Running Node Pools on AWS vs. On-Prem#
In our platform, node pool management varies depending on the environment. We use Karpenter for AWS-based clusters and EKS Anywhere (EKSA) for on-prem clusters. EKSA brings the power and flexibility of AWS EKS to on-premises environments, allowing us to maintain a consistent Kubernetes experience across both cloud and on-prem setups.
Karpenter is tightly integrated with AWS services and is specifically designed to manage node pools within AWS. For our on-prem clusters, which are built on VMware, we configure node pools using EKSA to suit the specific needs of our on-prem infrastructure.

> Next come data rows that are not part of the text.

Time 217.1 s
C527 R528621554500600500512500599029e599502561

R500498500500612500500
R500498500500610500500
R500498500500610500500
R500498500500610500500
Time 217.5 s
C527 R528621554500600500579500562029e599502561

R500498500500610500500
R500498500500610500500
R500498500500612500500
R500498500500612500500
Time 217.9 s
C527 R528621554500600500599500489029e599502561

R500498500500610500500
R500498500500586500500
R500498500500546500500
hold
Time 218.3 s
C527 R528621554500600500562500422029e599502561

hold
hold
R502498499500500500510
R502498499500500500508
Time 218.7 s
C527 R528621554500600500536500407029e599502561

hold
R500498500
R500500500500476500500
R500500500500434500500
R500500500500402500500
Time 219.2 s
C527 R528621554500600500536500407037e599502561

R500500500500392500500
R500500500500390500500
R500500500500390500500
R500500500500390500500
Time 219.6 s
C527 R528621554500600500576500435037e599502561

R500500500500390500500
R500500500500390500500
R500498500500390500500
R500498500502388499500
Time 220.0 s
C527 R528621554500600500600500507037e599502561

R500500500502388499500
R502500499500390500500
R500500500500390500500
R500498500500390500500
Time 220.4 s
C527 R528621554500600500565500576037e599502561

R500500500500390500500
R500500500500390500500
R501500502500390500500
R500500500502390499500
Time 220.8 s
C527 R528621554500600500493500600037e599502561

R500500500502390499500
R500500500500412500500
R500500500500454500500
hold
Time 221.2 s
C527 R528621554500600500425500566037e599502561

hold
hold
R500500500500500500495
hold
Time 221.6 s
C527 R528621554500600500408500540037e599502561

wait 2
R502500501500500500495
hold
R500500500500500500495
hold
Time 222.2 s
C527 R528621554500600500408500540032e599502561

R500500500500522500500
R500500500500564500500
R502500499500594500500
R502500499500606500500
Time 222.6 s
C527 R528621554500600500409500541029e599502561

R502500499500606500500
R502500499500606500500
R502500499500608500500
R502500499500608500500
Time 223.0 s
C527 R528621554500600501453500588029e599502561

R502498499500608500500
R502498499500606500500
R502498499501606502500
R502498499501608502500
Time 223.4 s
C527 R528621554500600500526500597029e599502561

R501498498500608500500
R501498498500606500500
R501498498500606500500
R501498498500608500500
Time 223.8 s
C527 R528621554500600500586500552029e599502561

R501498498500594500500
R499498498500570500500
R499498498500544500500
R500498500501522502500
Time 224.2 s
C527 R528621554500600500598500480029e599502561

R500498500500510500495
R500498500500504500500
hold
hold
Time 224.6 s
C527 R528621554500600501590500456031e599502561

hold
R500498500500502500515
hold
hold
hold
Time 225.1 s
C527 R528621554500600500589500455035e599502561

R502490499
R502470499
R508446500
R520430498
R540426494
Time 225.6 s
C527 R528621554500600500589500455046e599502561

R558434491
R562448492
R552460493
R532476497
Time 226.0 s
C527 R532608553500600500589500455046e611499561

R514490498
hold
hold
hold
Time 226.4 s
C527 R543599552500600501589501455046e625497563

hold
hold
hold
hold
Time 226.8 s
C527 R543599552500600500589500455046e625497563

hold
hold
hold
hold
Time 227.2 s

Here’s a simplified example of a node pool configuration in an on-prem environment using EKSA:
apiVersion: anywhere.eks.amazonaws.com/v1alpha1
kind: VSphereMachineConfig
metadata:
name: example-nodepool
namespace: default
spec:
datastore: global-datastore
diskGiB: 50
memoryMiB: 8192
numCPUs: 4
osFamily: bottlerocket
resourcePool: /AISB-Common-Platform/host/plat-isb-cluster/Resources
This configuration defines the resource allocation for a specific node pool in a VMware-based cluster. It specifies the datastore, disk size, memory, CPU count, and operating system for the nodes, ensuring that each node pool is optimized for its intended workload.
By leveraging EKSA’s integration with VMware, we achieve smooth operations within our existing IT infrastructure while maintaining consistency across our cloud and on-prem environments. This approach ensures that our resources are utilized efficiently and securely, regardless of where the clusters are running.